Dr. Badia says long-term evidence from ongoing clinical studies and continuing advancements in prosthetic devices may prompt more physicians to undertake partial fusion or total joint replacement procedures in order to maintain or restore near-normal movement to a severely damaged wrist joint. But he quickly adds that, in most instances, arthroscopic surgery remains a much more effective – and commonly performed – procedure.
“Arthrodesis is a process in which small bones of the wrist are fused to the forearm in order to stabilize the joint and eliminate pain by preventing motion among the wrist’s worn bones. Although effective, it may not necessarily be the optimal solution for patients who want to return to a more active lifestyle,” Dr. Badia states.

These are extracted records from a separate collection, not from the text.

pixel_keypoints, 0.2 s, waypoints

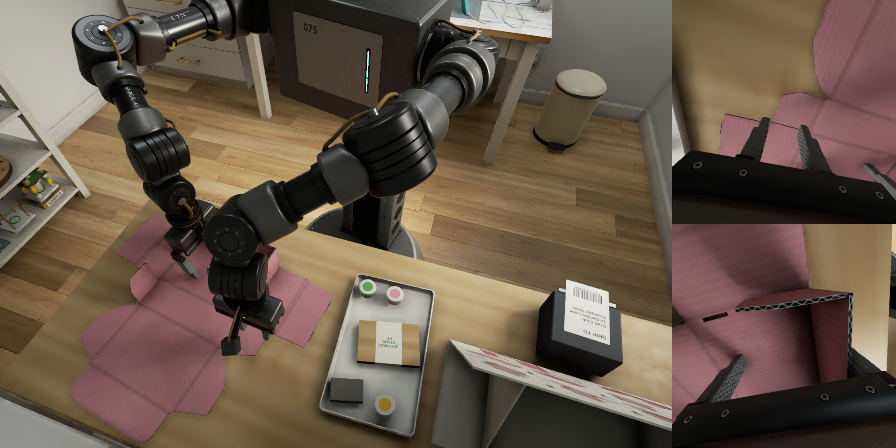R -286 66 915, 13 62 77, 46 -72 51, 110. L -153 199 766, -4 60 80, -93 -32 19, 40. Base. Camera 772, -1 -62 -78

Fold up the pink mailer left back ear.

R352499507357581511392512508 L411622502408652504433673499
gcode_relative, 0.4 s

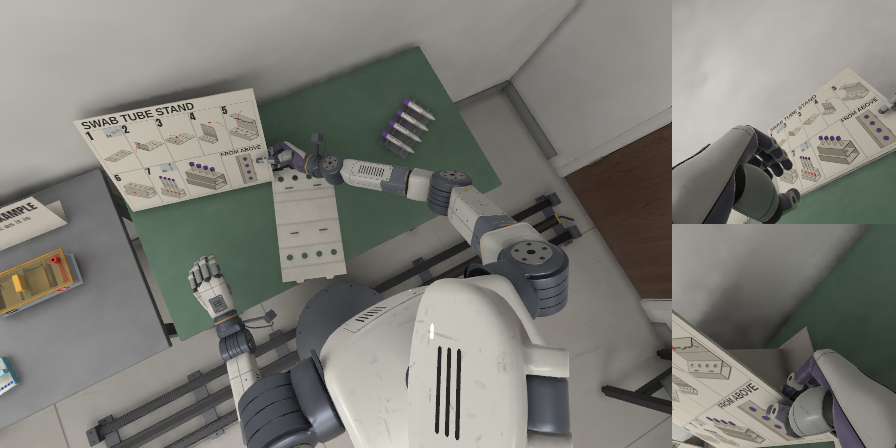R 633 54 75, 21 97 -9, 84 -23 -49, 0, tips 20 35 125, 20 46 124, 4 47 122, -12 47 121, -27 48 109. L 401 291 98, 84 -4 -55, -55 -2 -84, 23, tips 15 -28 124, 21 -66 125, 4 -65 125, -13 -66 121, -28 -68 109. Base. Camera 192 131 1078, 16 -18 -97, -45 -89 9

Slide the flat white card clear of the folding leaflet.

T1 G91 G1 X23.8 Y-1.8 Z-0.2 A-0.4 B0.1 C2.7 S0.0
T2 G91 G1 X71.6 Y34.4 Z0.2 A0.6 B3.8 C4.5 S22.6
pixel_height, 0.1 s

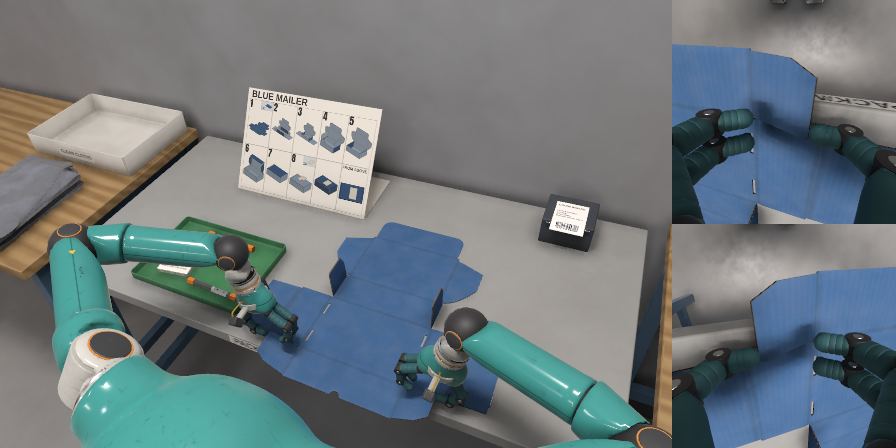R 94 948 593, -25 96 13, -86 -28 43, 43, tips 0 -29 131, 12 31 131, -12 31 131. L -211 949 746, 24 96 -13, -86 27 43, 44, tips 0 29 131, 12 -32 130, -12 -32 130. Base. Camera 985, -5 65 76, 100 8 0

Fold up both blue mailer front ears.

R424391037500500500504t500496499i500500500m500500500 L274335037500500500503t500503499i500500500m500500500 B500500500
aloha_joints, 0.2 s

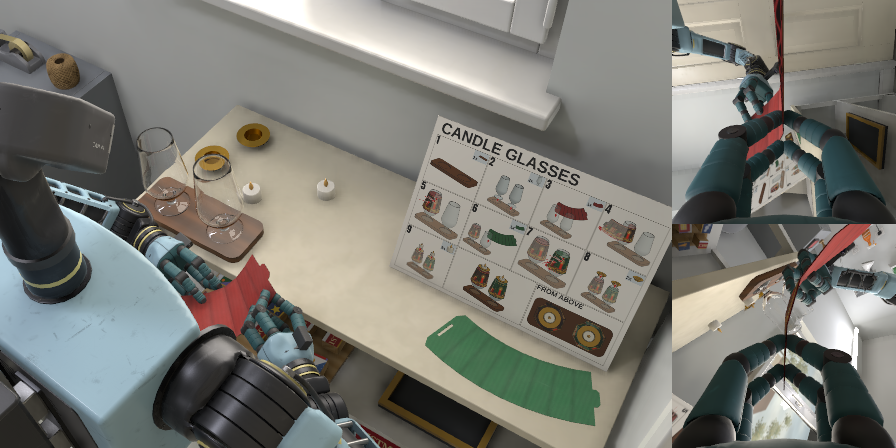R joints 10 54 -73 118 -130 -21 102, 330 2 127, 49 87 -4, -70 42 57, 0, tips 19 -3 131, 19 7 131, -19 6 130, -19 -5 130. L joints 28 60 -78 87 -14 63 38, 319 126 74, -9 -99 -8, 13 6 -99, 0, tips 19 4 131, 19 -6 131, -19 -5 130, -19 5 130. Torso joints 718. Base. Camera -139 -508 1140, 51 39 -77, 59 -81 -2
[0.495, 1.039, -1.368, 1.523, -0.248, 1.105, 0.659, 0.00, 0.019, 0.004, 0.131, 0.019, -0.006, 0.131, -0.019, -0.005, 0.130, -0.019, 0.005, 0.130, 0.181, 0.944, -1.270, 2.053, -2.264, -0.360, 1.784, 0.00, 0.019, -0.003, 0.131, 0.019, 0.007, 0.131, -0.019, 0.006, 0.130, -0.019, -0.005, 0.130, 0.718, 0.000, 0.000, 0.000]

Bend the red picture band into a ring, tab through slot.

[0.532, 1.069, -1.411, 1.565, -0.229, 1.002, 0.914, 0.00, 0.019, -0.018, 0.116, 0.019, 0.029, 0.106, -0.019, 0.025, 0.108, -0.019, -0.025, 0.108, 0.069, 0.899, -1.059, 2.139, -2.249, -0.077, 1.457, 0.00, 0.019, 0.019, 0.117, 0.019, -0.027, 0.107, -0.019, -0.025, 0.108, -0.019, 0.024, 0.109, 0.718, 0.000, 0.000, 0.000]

Meanwhile, to protect hand and wrist joints, Dr. Badia offers this advice, especially for seniors struggling with joints already compromised by osteoporosis, inflammation of arthritis and tendonitis, or chronic pain due to years of wear and tear:
- First and foremost, if wrist pain persists or is disabling, the patient MUST seek care with a hand surgeon since primary care or emergency medicine physicians do not focus on joints, and wrist arthroscopy may be the only way to make an accurate diagnosis.

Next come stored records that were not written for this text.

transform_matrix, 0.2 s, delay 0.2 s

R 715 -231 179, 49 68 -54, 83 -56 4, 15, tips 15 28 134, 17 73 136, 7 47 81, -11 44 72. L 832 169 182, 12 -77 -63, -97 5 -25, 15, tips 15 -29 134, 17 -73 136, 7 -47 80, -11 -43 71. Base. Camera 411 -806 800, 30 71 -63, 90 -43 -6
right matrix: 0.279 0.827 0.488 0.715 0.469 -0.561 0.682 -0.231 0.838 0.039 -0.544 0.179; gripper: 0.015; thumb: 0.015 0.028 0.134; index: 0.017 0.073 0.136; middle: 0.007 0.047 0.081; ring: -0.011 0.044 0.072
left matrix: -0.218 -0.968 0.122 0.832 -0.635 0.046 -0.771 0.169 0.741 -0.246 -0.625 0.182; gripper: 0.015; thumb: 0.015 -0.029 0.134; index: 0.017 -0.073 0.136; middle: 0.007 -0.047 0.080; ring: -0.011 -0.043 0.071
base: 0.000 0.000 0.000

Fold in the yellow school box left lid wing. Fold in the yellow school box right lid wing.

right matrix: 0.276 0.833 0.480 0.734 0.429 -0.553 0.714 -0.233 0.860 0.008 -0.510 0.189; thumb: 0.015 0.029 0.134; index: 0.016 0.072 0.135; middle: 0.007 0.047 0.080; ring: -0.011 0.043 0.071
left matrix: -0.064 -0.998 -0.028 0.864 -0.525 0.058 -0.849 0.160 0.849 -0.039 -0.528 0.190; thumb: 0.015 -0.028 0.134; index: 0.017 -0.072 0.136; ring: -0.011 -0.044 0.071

- Use wrist guards when engaging in particular sports.
- Keep active; talk to an orthopedic specialist about recommended exercises for forearm strengthening which will help protect the wrist and hand, such as using a gripper, and the Xtensor device, as well as doing wrist circles and “windshield-wiper” movements.
- Take breaks in-between tasks. Get off the computer keyboard every 15-20 minutes and stretch fingers, wrists and arms.
- Avoid putting too much stress on joints. Use a jar-lid opener, for example, rather than fingers and wrists to open a tightly closed lid. Whenever possible, push open heavy doors or move other large objects out of the way with the arm and shoulder rather than with hands and wrists.
- Maintain body weight and body mass index appropriate to height.